Going Deep (Alpha Ops #5)

“Go again,” Conn said.

She ran once more, already getting the hang of the test strip, improving her shifting and her time by half a second. Then she drove off the track and parked by Shane’s trailer, where Conn’s car was running. Finn was sitting half in and half out the driver’s seat, listening to the rumbling engine with an attentive ear. He gave Shane a questioning thumbs-up, one Shane returned with a definitive thumbs-up.

“Why is it so loud?” Cady shouted.

“The exhaust stops right after the manifold,” Conn said, his voice also raised. “Mufflers are great for making cars run quietly, but every inch of exhaust pipe reduces performance.”

“Oh.”

Finn hoisted his lean frame out of the car, then leaned through the open window after Conn got in, explaining something Cady caught only in snatches and didn’t understand anyway. Conn tossed her a vague salute as the car rolled toward the waiting line.

Cady wandered toward the chain-link fence. The stands, normally full on a Saturday night, were all but empty. The canteen was open, one bored-looking girl alternately serving up the occasional coffee or hot cocoa and flirting with the various crew members. Finn was among the guys at the counter, nursing a cup of coffee. Shane walked to the canteen, hands shoved deep in his pockets. Cady wondered if he’d picked up the habit from Conn, or vice versa. He ordered a cup of coffee, then walked over to stand beside her.
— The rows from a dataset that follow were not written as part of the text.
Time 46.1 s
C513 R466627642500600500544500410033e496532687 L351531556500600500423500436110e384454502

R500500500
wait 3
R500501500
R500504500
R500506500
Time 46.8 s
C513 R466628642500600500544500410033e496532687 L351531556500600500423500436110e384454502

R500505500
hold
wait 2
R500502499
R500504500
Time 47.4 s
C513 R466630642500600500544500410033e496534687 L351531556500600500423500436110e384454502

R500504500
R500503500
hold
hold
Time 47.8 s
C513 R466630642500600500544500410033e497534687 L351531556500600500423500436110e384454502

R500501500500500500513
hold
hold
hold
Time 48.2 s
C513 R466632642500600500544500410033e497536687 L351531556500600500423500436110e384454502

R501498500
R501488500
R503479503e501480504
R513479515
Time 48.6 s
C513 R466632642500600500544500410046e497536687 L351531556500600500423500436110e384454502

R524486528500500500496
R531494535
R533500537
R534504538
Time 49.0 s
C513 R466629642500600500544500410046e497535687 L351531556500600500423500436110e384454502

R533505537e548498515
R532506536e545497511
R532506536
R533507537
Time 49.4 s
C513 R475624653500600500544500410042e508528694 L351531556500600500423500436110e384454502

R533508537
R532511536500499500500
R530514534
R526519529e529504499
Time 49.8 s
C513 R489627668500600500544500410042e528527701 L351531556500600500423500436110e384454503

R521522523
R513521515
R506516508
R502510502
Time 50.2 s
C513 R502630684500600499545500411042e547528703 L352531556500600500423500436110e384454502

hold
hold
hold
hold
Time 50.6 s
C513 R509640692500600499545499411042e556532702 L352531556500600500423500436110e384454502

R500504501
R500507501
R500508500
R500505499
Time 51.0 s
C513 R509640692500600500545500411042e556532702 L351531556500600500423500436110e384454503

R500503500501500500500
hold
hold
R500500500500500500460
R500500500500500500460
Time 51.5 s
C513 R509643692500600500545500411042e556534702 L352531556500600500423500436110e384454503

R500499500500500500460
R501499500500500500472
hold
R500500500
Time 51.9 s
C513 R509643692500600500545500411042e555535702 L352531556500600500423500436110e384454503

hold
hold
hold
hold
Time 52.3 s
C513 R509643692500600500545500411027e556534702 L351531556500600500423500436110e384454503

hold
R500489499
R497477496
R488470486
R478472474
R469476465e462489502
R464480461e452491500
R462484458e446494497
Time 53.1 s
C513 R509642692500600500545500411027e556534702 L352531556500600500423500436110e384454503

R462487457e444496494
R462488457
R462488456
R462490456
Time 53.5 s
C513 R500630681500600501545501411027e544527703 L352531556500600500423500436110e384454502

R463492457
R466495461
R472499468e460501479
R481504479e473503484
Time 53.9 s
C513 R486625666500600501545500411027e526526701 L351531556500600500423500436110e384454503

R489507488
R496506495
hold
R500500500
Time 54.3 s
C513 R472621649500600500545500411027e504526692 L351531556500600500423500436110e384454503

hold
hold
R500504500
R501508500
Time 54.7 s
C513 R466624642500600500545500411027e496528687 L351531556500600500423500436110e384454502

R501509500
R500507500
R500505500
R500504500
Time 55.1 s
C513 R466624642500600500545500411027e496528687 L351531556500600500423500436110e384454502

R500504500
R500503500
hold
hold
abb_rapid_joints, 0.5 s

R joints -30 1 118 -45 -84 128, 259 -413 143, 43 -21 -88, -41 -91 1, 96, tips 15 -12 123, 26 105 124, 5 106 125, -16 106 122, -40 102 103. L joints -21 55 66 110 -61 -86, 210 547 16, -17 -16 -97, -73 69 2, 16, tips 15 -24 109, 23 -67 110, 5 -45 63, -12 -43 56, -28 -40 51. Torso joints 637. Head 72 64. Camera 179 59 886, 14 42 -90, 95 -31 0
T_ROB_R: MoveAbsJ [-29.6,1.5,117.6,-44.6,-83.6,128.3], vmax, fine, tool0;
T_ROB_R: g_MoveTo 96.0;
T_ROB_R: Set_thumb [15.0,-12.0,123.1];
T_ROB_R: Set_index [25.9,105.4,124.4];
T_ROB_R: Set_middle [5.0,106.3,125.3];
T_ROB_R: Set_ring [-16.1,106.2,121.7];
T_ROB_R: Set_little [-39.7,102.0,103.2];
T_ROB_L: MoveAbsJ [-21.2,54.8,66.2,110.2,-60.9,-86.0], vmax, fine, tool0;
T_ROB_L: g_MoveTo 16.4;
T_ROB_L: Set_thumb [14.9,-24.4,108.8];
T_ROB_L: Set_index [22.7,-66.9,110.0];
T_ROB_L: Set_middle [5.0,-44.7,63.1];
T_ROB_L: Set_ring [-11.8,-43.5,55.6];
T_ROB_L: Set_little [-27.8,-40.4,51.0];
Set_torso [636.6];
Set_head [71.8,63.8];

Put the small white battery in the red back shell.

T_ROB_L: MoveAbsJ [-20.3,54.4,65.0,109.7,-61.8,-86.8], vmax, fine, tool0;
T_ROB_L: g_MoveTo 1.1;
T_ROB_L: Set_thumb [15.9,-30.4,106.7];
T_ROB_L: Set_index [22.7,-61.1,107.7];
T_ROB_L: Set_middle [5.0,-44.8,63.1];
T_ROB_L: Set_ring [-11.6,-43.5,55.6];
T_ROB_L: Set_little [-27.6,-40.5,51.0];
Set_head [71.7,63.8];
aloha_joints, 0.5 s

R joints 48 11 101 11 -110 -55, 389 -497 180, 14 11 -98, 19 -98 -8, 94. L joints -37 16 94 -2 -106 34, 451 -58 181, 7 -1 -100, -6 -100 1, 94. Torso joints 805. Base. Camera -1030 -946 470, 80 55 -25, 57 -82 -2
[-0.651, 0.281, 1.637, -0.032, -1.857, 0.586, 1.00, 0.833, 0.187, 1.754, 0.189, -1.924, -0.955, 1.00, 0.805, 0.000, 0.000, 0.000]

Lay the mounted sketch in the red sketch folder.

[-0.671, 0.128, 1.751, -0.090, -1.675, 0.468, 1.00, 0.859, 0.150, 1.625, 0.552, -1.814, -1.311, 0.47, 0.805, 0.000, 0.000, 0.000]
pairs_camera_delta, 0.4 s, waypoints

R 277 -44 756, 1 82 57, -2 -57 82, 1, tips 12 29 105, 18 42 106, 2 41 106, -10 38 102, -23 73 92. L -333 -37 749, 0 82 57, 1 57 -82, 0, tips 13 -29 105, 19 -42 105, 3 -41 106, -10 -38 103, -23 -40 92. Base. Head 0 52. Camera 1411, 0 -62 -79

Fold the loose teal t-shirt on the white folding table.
“Conn asked you to keep an eye on me, didn’t he?”

Shane just smiled at her. “I don’t usually get to watch the races,” he said in answer. “Usually I’ve got two or three cars I’m tuning up between runs.”

“You don’t want to drive?”

“Sometimes I do. But I don’t feel about it the way Conn does.”

She turned back to the track. Conn was second in line for the warming strip, staring straight ahead. She took the opportunity to watch him. His eyes resolutely turned forward, his jaw set. Something struck Cady.

“He doesn’t look like he’s having fun,” she commented before she could fully think through the stupidity of that statement. Of course it wasn’t fun for him. Maybe it was a different kind of fun, the kind that comes from a depth and breadth of experience, a total immersion in a hobby or sport. Conn knew cars and racing inside and out. She’d had a couple of moments of exhilaration. He had two decades of racing in his brain and body.

“This isn’t much fun for Conn anymore,” Shane agreed, to her utter shock.

She looked at him. “Why not? Why is he still doing it?”

“You’ll have to ask him that,” Shane said.

Cady thought about this. In her experience, doing something after the fun was gone meant you were either in something for a profound love and fulfillment or you were stuck in a rut you needed to hop out of. Based on the expression on Conn’s face, she was leaning toward the latter.

He rolled up to the starting lights. They counted down from red through amber to green. The Camaro shot off the starting line.

“Good shifting,” Shane commented. “It’s trickier than you’d think.”

“I figured that out after one run,” Cady said. Conn had some serious driving skills.

They watched the car rocket down the runway, then turned in unison to see the time flash up on the LED display: 10.00.

“Damn,” Shane muttered. He blew out his breath. “All we need is two hundredths of a second. I’ve got to figure that out.”

“Figure what out?” Cady said. She felt like she’d been dropped into act three, maybe four, of a family drama. “I thought the point was consistency.”

“You’ll have to ask him that,” she and Shane said in unison. “Got it. Good thing I like a mystery.”

“It’s not much of a mystery,” Shane said easily. She liked the way he smiled at her, despite the serious look in his eyes. “Pretty common story, truth be told. But it’s Conn’s to tell, and I’m betting you’re the right person to hear it.”

Cady wasn’t so sure about that. She and Conn were involved in a freakish, spur-of-the-moment relationship that was about sex and a total absence of privacy. They’d been thrown together because Chris thought she was in danger and Conn needed to be shuffled aside while Hawthorn tried to find out who’d beaten a man to a pulp and was trying to frame Conn for it. It was hardly something to write a song about. “What makes you think that?” she said, absently. Conn’s car had crawled up the return runway and angled into the back of the line for another run.

“He’s never brought another woman to the track,” Shane said.

“He has to bring me to the track,” she said, exasperated. Shane and Finn were acting like Emily and her BFFs, parsing every situation for meaning where there was none. “It’s work.”